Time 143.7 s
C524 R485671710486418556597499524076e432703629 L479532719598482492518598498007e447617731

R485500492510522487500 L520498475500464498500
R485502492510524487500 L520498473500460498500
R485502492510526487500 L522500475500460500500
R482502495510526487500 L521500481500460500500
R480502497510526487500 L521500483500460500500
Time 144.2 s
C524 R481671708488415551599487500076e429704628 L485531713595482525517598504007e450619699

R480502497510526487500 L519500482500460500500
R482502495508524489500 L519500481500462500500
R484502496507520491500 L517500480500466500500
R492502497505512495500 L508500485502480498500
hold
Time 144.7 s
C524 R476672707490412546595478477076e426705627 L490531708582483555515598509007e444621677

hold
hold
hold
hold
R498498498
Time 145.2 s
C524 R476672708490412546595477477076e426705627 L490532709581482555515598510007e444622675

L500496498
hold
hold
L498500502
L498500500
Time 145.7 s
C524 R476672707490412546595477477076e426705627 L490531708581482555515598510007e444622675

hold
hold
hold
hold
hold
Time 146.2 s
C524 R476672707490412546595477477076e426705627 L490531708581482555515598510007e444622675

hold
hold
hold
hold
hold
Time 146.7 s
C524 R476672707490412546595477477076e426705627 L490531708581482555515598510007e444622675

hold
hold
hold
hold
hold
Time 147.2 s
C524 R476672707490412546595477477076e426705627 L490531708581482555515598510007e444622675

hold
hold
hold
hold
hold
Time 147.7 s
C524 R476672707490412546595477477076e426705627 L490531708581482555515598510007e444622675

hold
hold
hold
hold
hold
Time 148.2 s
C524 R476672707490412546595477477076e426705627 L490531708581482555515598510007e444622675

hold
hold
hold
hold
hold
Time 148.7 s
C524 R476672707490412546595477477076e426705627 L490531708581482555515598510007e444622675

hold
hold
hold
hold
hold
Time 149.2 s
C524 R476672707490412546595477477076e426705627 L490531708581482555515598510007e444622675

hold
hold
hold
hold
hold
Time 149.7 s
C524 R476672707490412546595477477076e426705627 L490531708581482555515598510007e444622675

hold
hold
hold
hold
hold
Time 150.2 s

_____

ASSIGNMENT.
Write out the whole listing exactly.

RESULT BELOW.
Time 143.7 s
C524 R485671710486418556597499524076e432703629 L479532719598482492518598498007e447617731

R485500492510522487500 L520498475500464498500
R485502492510524487500 L520498473500460498500
R485502492510526487500 L522500475500460500500
R482502495510526487500 L521500481500460500500
R480502497510526487500 L521500483500460500500
Time 144.2 s
C524 R481671708488415551599487500076e429704628 L485531713595482525517598504007e450619699

R480502497510526487500 L519500482500460500500
R482502495508524489500 L519500481500462500500
R484502496507520491500 L517500480500466500500
R492502497505512495500 L508500485502480498500
hold
Time 144.7 s
C524 R476672707490412546595478477076e426705627 L490531708582483555515598509007e444621677

hold
hold
hold
hold
R498498498
Time 145.2 s
C524 R476672708490412546595477477076e426705627 L490532709581482555515598510007e444622675

L500496498
hold
hold
L498500502
L498500500
Time 145.7 s
C524 R476672707490412546595477477076e426705627 L490531708581482555515598510007e444622675

hold
hold
hold
hold
hold
Time 146.2 s
C524 R476672707490412546595477477076e426705627 L490531708581482555515598510007e444622675

hold
hold
hold
hold
hold
Time 146.7 s
C524 R476672707490412546595477477076e426705627 L490531708581482555515598510007e444622675

hold
hold
hold
hold
hold
Time 147.2 s
C524 R476672707490412546595477477076e426705627 L490531708581482555515598510007e444622675

hold
hold
hold
hold
hold
Time 147.7 s
C524 R476672707490412546595477477076e426705627 L490531708581482555515598510007e444622675

hold
hold
hold
hold
hold
Time 148.2 s
C524 R476672707490412546595477477076e426705627 L490531708581482555515598510007e444622675

hold
hold
hold
hold
hold
Time 148.7 s
C524 R476672707490412546595477477076e426705627 L490531708581482555515598510007e444622675

hold
hold
hold
hold
hold
Time 149.2 s
C524 R476672707490412546595477477076e426705627 L490531708581482555515598510007e444622675

hold
hold
hold
hold
hold
Time 149.7 s
C524 R476672707490412546595477477076e426705627 L490531708581482555515598510007e444622675

hold
hold
hold
hold
hold
Time 150.2 s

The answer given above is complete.